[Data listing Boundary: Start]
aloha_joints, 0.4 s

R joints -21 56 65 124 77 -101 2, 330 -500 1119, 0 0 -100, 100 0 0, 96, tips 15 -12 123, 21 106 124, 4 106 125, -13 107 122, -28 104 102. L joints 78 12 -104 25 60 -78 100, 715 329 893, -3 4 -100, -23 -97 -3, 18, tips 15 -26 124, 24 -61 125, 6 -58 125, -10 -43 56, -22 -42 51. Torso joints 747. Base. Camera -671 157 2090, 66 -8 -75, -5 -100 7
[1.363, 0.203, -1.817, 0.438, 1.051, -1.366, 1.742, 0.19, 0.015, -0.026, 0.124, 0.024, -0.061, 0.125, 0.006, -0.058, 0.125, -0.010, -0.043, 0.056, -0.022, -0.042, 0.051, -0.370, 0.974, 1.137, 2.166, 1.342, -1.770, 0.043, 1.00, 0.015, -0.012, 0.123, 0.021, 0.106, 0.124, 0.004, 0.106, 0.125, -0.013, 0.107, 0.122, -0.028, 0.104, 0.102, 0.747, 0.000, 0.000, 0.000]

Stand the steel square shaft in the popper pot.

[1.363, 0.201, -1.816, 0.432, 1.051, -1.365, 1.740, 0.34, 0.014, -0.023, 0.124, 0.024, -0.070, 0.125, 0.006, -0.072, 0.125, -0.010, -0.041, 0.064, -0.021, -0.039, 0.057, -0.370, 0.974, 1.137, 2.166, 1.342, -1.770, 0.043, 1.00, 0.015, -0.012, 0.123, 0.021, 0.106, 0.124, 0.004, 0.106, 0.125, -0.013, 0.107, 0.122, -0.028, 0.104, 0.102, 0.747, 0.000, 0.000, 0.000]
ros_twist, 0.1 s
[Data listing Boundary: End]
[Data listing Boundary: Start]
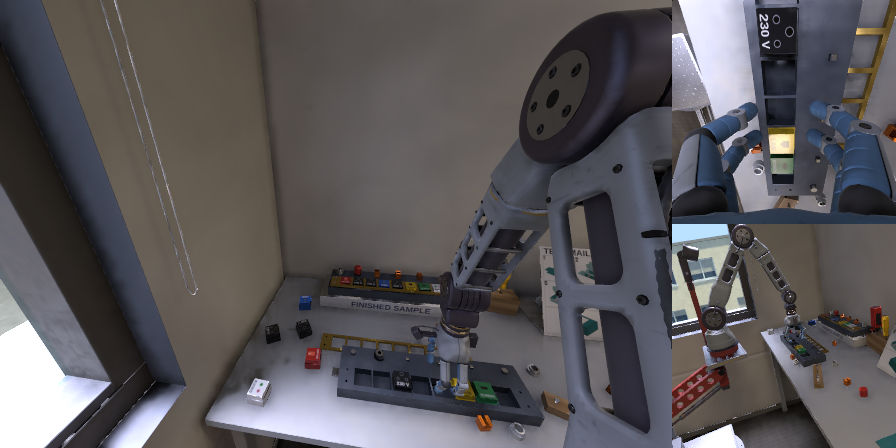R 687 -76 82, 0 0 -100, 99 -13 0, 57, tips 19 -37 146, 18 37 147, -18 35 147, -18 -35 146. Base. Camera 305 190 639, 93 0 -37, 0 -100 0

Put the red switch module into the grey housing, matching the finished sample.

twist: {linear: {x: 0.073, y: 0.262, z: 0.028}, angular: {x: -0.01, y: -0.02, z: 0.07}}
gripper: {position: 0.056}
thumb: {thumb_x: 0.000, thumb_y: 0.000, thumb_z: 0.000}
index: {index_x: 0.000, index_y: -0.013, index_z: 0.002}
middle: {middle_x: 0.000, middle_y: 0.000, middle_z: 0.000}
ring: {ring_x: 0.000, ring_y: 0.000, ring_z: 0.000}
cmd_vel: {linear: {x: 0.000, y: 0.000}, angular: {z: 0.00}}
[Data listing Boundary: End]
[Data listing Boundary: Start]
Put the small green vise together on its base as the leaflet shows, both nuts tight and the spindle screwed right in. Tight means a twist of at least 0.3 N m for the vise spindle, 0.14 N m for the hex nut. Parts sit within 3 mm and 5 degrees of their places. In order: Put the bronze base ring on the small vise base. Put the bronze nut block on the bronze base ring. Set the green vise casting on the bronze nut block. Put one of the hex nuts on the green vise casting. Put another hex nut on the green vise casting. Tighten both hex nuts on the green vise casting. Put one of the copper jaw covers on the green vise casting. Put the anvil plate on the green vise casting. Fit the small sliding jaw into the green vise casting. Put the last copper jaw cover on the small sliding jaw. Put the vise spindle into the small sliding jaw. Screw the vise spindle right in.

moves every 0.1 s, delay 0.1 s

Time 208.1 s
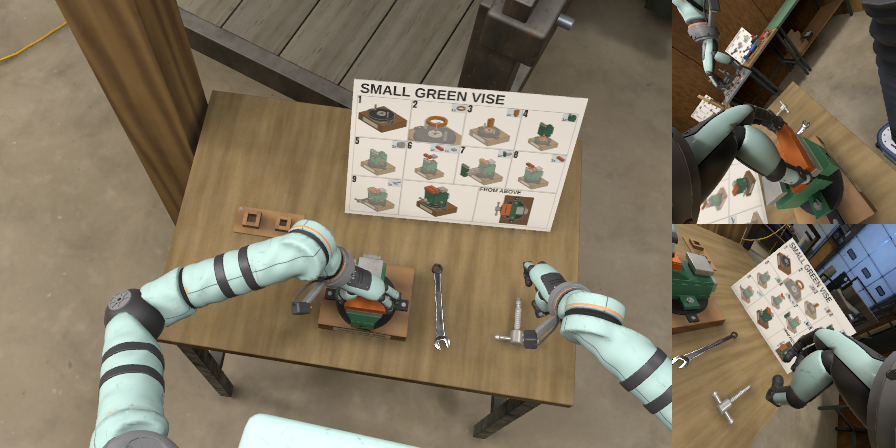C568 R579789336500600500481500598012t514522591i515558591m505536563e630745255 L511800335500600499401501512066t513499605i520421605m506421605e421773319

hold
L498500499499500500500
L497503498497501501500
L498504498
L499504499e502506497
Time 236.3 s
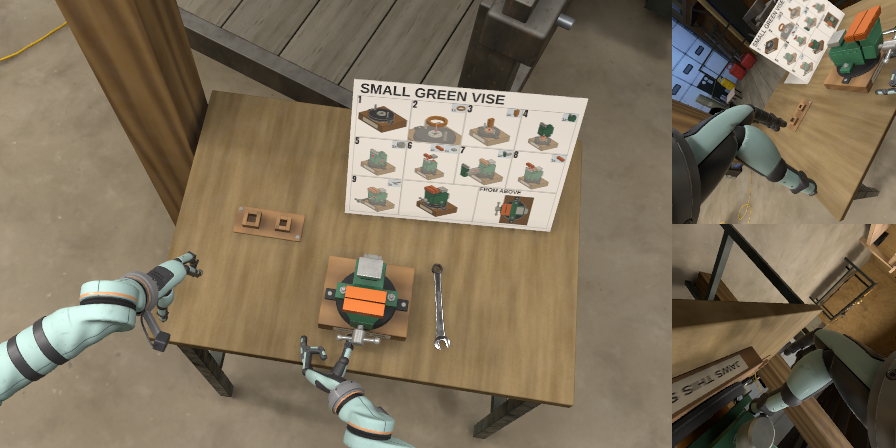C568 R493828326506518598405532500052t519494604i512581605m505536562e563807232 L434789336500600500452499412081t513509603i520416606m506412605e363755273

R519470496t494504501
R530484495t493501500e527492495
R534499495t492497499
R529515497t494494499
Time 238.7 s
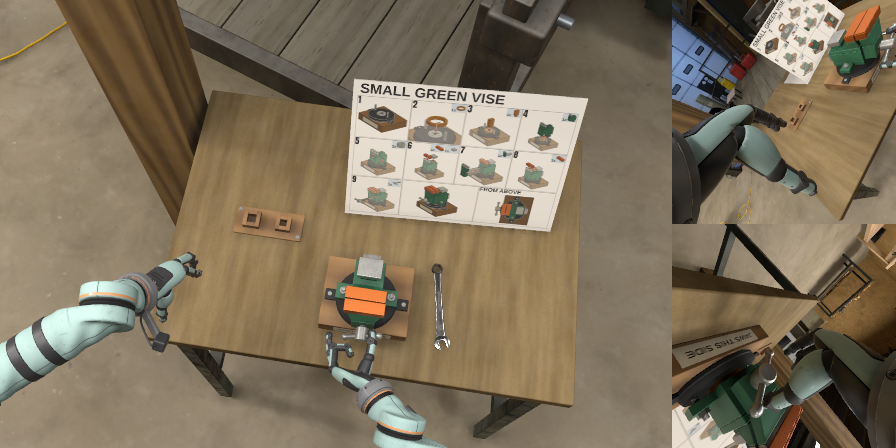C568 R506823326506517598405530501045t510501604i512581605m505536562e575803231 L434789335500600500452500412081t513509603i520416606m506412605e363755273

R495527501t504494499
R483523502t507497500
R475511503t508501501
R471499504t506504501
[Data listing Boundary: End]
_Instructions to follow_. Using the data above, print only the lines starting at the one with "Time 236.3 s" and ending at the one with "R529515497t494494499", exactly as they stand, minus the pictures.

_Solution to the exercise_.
Time 236.3 s
C568 R493828326506518598405532500052t519494604i512581605m505536562e563807232 L434789336500600500452499412081t513509603i520416606m506412605e363755273

R519470496t494504501
R530484495t493501500e527492495
R534499495t492497499
R529515497t494494499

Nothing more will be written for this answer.